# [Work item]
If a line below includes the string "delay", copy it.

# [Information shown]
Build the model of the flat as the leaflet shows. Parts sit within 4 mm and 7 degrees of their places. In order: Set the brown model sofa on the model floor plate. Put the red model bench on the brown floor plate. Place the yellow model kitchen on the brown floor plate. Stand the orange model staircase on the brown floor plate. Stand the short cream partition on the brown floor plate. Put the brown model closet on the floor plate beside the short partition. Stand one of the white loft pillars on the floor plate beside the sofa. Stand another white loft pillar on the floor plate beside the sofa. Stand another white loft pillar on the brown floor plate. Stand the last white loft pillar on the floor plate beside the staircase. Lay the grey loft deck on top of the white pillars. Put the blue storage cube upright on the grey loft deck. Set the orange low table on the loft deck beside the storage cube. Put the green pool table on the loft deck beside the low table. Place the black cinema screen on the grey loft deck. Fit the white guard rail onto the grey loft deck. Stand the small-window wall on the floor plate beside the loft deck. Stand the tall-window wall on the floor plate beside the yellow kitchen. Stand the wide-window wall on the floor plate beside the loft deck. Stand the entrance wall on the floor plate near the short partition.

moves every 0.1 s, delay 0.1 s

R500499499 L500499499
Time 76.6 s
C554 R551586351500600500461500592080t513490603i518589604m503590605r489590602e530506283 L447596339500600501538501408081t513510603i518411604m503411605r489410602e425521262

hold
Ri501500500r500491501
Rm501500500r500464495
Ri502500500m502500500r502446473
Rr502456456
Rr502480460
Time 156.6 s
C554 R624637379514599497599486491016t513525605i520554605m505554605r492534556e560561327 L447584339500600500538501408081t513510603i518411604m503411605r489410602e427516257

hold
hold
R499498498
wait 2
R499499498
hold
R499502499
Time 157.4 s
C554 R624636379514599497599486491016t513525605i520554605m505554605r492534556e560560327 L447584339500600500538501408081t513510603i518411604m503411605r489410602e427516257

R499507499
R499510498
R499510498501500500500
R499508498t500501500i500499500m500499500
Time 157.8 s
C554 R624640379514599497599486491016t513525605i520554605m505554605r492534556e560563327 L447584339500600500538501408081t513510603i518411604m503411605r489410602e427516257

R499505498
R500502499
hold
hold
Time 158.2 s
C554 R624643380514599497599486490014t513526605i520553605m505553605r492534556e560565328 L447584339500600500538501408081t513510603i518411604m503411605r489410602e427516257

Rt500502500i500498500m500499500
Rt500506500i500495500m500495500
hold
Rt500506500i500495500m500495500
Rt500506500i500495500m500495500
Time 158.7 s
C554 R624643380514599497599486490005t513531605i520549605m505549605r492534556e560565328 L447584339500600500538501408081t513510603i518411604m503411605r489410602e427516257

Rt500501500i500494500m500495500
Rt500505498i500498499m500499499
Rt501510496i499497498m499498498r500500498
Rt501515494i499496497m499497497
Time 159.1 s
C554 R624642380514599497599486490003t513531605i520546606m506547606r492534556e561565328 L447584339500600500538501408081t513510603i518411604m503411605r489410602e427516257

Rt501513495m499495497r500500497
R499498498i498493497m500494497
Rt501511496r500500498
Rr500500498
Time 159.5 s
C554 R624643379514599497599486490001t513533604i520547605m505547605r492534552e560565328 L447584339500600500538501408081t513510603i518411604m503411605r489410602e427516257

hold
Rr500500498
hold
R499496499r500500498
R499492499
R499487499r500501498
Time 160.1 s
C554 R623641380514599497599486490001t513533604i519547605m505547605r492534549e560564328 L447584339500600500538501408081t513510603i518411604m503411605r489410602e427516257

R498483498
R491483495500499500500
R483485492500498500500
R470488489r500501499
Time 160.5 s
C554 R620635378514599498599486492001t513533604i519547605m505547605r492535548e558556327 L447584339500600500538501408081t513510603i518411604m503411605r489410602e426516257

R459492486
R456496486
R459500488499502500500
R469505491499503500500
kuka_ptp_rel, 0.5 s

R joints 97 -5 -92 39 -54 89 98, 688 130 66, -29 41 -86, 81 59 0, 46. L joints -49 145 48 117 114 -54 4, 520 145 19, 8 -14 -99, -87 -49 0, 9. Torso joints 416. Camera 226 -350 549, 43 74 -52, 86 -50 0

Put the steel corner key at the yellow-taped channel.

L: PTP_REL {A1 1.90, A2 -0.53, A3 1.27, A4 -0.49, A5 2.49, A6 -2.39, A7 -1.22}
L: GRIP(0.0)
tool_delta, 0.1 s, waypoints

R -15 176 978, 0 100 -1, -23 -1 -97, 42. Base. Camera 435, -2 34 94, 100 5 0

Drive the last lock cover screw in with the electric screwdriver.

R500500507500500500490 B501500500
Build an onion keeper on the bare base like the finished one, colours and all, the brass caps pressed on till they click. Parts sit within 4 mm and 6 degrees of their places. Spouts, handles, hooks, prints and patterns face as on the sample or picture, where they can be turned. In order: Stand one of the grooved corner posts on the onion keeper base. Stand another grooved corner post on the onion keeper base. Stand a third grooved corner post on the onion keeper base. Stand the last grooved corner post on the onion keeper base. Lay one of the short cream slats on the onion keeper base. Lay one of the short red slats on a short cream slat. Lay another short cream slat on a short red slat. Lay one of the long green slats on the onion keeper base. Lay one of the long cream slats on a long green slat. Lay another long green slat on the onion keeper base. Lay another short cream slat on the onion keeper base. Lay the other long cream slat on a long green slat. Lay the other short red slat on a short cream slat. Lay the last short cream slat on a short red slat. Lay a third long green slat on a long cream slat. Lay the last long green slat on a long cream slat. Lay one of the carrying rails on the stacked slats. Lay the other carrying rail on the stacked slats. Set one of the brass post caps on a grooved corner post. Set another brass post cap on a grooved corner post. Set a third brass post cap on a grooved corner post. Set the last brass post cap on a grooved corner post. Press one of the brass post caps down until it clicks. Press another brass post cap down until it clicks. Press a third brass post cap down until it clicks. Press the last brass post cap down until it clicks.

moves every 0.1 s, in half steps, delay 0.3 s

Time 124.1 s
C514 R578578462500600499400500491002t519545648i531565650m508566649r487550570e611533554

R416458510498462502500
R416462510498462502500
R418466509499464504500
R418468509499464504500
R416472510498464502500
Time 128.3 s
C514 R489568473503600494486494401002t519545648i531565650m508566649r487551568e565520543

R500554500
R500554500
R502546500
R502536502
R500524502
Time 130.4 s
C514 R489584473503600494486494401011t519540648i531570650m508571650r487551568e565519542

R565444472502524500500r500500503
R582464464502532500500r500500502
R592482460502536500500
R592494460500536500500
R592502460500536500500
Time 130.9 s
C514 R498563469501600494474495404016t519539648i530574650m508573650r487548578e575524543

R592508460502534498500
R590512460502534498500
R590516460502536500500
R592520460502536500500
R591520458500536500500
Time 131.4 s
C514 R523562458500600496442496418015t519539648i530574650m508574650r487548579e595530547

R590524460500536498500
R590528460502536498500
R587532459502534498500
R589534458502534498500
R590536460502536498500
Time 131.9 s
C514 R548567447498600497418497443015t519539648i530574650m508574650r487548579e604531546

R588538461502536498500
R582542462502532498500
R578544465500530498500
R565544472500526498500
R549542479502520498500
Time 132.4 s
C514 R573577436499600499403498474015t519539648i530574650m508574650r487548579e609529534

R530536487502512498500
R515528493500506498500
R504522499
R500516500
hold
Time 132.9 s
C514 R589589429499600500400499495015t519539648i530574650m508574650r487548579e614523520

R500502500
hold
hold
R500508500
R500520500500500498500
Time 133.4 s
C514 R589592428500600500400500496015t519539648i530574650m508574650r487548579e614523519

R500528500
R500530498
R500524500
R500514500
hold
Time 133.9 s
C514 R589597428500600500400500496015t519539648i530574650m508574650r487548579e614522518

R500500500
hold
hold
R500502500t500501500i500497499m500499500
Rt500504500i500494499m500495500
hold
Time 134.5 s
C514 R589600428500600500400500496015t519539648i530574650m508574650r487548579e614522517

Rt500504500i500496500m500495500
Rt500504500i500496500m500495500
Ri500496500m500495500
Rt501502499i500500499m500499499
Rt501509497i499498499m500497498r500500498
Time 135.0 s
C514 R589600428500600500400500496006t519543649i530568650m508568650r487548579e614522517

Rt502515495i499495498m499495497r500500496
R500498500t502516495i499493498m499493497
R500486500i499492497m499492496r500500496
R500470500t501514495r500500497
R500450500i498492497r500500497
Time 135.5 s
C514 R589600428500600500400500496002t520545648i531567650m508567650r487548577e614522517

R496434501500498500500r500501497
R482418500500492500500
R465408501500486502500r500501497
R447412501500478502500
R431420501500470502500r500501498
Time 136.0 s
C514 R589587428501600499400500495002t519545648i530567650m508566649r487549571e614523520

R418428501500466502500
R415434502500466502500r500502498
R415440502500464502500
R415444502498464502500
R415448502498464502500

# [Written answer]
moves every 0.1 s, delay 0.1 s
moves every 0.1 s, in half steps, delay 0.3 s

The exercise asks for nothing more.